Adrian juga tidak tahu, mengapa dia tiba-tiba menjadi kesal dengan kejadian tadi pagi. Dia juga semalam sudah bertanya dengan ayahnya dengan memberi sedikit alasan agar dapat lebih dekat dengan adik tirinya itu, seperti apa kehidupan Violet dan berapa uang saku yang diberikan ayahnya.
Dia juga terkejut, ayahnya hanya memberikan uang saku bulanan untuk jajan saja. Ayahnya juga sudah mengatakan bahwa jika Violet butuh apa-apa untuk keperluan sekolahnya tinggal minta, tidak boleh sungkan. Selama ini, hanya uang saku itu saja yang diberikan oleh ayahnya dan tidak ada sekalipun Violet meminta lebih.

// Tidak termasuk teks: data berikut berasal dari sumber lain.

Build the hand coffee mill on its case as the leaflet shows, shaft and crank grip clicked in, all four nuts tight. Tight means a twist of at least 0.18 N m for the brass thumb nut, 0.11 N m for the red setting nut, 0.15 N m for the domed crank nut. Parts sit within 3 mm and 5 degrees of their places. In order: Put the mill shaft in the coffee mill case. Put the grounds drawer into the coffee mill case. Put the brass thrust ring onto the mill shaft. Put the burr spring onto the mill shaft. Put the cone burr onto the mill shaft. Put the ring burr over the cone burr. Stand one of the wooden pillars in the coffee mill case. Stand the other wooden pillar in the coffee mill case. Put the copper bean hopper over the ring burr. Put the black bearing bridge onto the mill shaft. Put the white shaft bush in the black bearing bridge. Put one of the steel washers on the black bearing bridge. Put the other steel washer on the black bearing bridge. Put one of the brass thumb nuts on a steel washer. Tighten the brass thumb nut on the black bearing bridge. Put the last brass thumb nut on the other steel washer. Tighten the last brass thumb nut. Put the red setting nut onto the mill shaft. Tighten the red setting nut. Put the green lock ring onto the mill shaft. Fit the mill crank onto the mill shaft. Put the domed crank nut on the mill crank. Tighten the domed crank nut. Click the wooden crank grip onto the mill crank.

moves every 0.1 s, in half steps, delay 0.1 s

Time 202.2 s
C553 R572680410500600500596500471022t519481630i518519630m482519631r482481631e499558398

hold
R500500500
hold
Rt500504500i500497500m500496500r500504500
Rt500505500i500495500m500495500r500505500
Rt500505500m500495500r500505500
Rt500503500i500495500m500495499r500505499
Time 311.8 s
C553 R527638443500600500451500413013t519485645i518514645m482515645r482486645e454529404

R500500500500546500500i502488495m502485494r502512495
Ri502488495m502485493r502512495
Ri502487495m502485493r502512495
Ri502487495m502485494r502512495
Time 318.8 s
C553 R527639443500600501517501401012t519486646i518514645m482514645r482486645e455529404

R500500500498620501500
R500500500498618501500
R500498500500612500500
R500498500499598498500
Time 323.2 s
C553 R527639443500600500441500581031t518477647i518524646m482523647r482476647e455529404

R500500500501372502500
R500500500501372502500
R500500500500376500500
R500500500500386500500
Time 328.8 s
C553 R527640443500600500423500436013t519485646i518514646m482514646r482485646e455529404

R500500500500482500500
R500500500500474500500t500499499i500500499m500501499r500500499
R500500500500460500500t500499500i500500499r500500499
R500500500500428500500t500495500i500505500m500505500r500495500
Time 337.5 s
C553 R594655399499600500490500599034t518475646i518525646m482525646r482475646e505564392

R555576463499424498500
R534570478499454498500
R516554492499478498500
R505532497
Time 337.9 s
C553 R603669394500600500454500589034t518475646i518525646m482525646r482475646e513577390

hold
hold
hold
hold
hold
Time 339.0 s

Setelah diam agak lama Adrian akhirnya bertanya kembali kepada Bu Nadya. “Ibu tahu tidak dimana bisa membelinya?”
“Kalau beli buku cetak, di toko buku yang besar saja pak. Biasanya lengkap, tinggal bapak tanya saja kepada adiknya buku cetak terbitan apa yang dipakai di sekolahnya.”
“Memang ada berapa banyak buku cetak?”
“Jaman sekarang, setiap sekolah memilih terbitan buku yang berbeda-beda, walaupun isinya tidak jauh beda. Tetapi tetap ada perbedaan dan juga sebagai pelengkap biasanya ada juga kumpulan soal-soal ujiannya.”
Adrian menganggukan kepalanya, sebenarnya dia bukan tidak tahu. Tetapi dia sedikit blank setelah ditinggal Violet yang marah kepadanya, dan juga rasa tidak sukanya kepada teman Violet yang memberikan pinjaman buku tersebut.
“Oke. Terima kasih.” Adrian memberikan seulas senyum yang berarti dia sudah memutuskan langkah apa yang harus dia lakukan. “Skadul, hari apa saja?”
Terkejut dengan topik, yang tiba-tiba berupa. Bu Nadya segera membuka notesnya dengan segera dan membacakan jadwalnya hari ini.